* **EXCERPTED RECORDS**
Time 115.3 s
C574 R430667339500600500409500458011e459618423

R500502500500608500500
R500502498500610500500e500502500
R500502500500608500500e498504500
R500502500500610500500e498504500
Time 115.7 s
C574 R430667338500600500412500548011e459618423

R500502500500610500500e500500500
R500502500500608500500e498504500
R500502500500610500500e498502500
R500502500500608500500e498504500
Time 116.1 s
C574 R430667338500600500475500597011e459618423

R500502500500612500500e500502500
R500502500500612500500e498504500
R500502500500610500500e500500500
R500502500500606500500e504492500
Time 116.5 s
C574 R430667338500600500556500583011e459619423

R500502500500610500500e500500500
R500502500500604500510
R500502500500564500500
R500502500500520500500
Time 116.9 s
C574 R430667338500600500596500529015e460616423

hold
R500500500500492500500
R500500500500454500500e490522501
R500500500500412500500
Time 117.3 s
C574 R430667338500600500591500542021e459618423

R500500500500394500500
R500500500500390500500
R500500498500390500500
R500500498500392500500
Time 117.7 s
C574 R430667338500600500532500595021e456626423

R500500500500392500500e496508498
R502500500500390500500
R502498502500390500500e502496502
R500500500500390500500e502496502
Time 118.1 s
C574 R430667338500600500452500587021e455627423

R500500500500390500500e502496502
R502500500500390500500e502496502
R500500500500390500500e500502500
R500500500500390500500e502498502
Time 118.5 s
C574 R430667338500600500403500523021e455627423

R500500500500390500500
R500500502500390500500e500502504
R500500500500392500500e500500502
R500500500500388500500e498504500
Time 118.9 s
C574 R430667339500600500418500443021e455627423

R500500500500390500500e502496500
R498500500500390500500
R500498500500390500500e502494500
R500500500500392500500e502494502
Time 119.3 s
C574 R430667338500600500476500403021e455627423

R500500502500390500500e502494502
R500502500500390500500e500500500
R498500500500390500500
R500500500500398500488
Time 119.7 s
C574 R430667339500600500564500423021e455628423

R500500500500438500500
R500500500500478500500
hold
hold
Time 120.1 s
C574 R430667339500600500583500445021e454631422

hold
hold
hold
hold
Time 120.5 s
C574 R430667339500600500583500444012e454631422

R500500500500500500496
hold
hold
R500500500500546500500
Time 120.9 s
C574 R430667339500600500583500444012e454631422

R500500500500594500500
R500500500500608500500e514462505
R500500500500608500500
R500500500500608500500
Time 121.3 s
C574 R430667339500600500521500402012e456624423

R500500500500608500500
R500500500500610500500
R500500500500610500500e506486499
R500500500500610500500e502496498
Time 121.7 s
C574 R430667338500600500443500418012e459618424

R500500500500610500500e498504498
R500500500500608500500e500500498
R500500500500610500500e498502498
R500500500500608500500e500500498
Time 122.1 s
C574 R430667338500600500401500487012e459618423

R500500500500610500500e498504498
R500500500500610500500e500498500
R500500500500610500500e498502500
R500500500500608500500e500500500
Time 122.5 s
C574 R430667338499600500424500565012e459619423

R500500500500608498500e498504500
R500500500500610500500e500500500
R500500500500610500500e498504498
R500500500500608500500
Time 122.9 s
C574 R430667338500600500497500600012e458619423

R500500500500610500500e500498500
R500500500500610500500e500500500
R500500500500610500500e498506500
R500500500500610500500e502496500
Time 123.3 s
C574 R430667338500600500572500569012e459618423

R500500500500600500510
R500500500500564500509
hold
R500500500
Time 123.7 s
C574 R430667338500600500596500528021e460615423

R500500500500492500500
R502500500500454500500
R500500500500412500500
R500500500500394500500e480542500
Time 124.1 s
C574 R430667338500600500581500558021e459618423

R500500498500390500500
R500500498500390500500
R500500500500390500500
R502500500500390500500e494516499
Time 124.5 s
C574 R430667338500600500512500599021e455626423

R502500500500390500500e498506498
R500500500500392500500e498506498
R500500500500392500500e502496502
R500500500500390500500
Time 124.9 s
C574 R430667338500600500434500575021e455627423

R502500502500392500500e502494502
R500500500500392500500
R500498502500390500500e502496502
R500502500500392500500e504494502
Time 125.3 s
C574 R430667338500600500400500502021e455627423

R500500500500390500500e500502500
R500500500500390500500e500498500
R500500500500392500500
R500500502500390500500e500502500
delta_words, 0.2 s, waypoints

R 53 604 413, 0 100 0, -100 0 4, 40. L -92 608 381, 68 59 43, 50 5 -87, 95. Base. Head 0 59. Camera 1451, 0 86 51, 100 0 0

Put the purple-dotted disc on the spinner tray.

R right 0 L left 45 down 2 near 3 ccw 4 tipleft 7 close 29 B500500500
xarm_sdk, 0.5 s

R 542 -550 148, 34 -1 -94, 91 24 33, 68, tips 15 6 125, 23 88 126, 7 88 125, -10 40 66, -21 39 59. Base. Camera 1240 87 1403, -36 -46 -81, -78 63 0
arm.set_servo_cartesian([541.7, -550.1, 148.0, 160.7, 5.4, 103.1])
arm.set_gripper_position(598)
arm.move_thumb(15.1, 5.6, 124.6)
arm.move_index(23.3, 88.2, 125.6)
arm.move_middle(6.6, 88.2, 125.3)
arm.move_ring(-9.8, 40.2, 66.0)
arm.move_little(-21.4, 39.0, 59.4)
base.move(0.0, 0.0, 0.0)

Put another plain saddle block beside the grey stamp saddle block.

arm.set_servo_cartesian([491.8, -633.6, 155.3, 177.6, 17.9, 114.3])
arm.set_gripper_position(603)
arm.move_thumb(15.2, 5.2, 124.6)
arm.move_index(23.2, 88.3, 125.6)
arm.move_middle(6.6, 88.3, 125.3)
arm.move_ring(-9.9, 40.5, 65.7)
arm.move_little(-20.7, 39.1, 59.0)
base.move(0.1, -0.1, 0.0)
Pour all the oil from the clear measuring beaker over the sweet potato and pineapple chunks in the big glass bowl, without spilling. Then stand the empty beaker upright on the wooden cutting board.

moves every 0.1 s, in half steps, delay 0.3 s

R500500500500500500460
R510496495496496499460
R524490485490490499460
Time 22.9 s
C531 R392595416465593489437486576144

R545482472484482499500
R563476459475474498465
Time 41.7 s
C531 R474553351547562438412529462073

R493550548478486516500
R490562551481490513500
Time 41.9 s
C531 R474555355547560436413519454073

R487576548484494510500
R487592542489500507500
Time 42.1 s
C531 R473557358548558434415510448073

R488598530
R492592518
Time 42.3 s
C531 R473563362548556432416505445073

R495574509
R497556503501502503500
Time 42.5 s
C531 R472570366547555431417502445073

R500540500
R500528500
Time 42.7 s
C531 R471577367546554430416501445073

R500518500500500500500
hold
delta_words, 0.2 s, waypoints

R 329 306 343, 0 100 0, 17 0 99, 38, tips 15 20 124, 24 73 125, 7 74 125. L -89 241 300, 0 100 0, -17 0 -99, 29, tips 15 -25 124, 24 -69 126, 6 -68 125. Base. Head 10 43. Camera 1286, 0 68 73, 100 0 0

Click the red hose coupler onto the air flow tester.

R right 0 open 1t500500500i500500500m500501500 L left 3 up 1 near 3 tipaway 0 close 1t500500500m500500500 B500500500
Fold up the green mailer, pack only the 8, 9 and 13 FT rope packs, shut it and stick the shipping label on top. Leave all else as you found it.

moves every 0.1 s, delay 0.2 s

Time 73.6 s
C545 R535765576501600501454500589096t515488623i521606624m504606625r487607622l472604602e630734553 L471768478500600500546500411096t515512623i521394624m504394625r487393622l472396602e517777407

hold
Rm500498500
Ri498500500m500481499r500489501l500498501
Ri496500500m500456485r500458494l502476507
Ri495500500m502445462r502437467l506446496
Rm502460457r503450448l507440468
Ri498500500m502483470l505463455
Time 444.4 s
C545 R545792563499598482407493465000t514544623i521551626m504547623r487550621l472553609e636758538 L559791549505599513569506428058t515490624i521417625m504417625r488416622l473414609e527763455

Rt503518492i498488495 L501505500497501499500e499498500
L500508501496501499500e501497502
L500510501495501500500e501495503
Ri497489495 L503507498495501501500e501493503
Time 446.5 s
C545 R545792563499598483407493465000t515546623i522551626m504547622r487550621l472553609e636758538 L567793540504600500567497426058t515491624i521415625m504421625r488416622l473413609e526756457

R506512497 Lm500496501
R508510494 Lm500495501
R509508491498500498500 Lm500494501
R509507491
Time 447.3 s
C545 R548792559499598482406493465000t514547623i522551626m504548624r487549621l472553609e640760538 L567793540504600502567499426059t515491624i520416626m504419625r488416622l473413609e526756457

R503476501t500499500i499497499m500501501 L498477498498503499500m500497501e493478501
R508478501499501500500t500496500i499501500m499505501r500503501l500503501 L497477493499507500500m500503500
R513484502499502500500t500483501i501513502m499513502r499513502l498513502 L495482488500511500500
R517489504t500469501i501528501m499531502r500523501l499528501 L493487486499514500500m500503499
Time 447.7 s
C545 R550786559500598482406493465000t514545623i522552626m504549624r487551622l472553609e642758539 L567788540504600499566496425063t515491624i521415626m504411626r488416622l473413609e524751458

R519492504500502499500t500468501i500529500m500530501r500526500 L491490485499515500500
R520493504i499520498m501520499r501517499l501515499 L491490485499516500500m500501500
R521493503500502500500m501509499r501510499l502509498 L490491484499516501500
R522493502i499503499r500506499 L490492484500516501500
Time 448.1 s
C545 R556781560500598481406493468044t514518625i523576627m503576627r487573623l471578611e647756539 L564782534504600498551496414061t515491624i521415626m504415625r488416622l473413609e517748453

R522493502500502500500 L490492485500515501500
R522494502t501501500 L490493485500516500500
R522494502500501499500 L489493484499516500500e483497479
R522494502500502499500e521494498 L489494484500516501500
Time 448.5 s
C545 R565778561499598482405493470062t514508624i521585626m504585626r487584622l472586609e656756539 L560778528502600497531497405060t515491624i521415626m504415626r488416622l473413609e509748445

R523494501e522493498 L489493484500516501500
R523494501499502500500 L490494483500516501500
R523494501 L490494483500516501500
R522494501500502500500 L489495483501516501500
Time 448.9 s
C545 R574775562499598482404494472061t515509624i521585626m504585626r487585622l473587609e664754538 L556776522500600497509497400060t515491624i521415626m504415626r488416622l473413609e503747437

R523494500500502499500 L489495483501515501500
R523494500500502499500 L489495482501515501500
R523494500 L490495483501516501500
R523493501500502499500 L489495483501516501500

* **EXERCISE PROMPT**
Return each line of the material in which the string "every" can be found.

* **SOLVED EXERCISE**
moves every 0.1 s, in half steps, delay 0.3 s
moves every 0.1 s, delay 0.2 s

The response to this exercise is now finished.